Snyk Documentation

Enable automatic dependency upgrade PRs for a specific project

Enable Snyk to regularly check your dependency health, recommend dependency upgrades and automatically submit PRs for upgrades on your behalf for a specific project.

Once configured, Snyk automatically creates PRs for all necessary dependencies as upgrades become available for the specific project.

Notes: These settings override any settings configured at the Integration level.

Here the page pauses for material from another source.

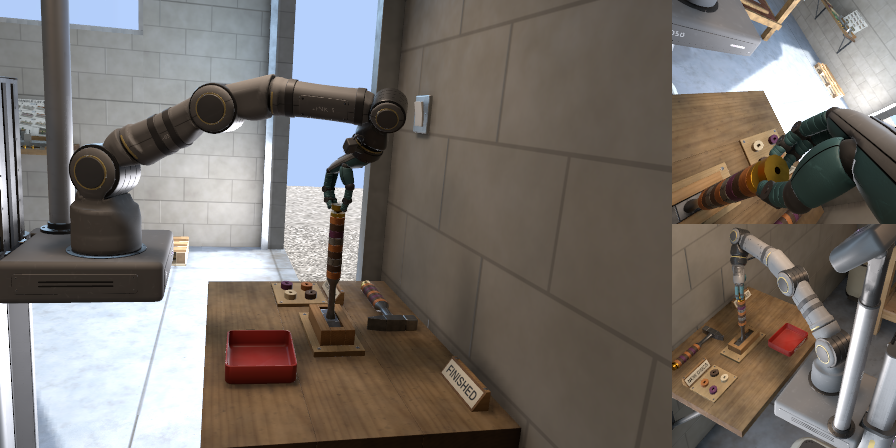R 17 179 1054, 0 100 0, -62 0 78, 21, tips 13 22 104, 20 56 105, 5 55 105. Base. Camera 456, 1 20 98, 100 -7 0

To configure automatic upgrade PRs for a specific project:

  1. Navigate to the organization for which you would like to enable automatic upgrade PRs and then click Projects.
  2. Navigate to the relevant project and click the Settings cog .
  3. From the Settings area, click GitHub integration from the left panel menu.
  4. From settings that load, scroll to the Automatic dependency upgrade pull requests and click Disabled.
  5. From the options that appear:
    • Snyk opens a maximum of 10 upgrade PRs simultaneously. To limit this number further, select the maximum number of PRs from the dropdown list.
    • In the Dependencies to ignore field, enter the exact name of any dependencies that should not be handled as part of the automatic functionality. This field accepts only lower case letters.
  6. Click .
  7. Settings are saved. Every time Snyk scans this project now, it automatically submits upgrade PRs based on results. If a newer version is released for an existing Snyk upgrade PR or for an existing fix PR, the existing PR must be closed or merged before Snyk can raise a new PR.